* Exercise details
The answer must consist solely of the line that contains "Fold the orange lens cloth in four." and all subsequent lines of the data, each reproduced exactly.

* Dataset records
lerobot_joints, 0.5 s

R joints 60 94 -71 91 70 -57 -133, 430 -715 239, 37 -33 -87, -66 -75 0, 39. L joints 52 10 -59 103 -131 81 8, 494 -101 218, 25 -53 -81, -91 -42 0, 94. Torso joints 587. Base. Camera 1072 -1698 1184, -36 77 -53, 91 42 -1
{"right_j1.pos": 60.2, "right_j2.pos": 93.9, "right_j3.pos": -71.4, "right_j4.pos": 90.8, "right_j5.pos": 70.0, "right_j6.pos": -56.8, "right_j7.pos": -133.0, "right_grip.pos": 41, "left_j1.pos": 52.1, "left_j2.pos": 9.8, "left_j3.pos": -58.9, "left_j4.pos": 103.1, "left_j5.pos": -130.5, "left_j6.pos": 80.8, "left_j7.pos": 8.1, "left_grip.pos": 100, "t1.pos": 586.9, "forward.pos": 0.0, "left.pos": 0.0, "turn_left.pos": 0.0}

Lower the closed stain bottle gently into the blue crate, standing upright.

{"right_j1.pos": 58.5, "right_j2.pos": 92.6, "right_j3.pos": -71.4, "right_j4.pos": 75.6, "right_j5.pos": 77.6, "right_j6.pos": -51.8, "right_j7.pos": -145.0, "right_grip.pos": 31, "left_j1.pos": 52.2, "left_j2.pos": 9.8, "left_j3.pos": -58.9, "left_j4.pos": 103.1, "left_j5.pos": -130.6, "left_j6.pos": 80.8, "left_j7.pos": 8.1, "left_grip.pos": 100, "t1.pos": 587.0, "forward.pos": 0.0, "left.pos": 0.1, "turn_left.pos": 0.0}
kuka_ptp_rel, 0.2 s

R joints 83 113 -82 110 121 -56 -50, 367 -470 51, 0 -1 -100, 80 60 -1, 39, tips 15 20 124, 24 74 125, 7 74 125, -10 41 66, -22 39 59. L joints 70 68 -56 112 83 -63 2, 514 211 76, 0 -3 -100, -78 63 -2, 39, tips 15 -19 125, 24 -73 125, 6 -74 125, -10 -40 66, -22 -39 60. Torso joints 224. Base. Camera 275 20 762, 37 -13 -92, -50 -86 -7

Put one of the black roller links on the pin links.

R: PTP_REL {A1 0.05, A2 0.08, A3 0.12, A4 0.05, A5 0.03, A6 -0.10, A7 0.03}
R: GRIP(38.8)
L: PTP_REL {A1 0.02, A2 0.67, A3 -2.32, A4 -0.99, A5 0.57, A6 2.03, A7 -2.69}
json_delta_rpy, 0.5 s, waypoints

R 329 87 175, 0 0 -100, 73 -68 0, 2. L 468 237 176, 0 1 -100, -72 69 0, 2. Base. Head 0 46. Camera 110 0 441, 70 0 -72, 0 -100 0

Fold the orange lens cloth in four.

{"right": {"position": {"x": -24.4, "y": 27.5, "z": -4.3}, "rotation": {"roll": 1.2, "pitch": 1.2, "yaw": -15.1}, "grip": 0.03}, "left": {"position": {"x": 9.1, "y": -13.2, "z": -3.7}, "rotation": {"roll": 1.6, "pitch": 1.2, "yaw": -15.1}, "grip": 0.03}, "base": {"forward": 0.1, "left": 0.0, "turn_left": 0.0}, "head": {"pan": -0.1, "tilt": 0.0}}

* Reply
Fold the orange lens cloth in four.

{"right": {"position": {"x": -24.4, "y": 27.5, "z": -4.3}, "rotation": {"roll": 1.2, "pitch": 1.2, "yaw": -15.1}, "grip": 0.03}, "left": {"position": {"x": 9.1, "y": -13.2, "z": -3.7}, "rotation": {"roll": 1.6, "pitch": 1.2, "yaw": -15.1}, "grip": 0.03}, "base": {"forward": 0.1, "left": 0.0, "turn_left": 0.0}, "head": {"pan": -0.1, "tilt": 0.0}}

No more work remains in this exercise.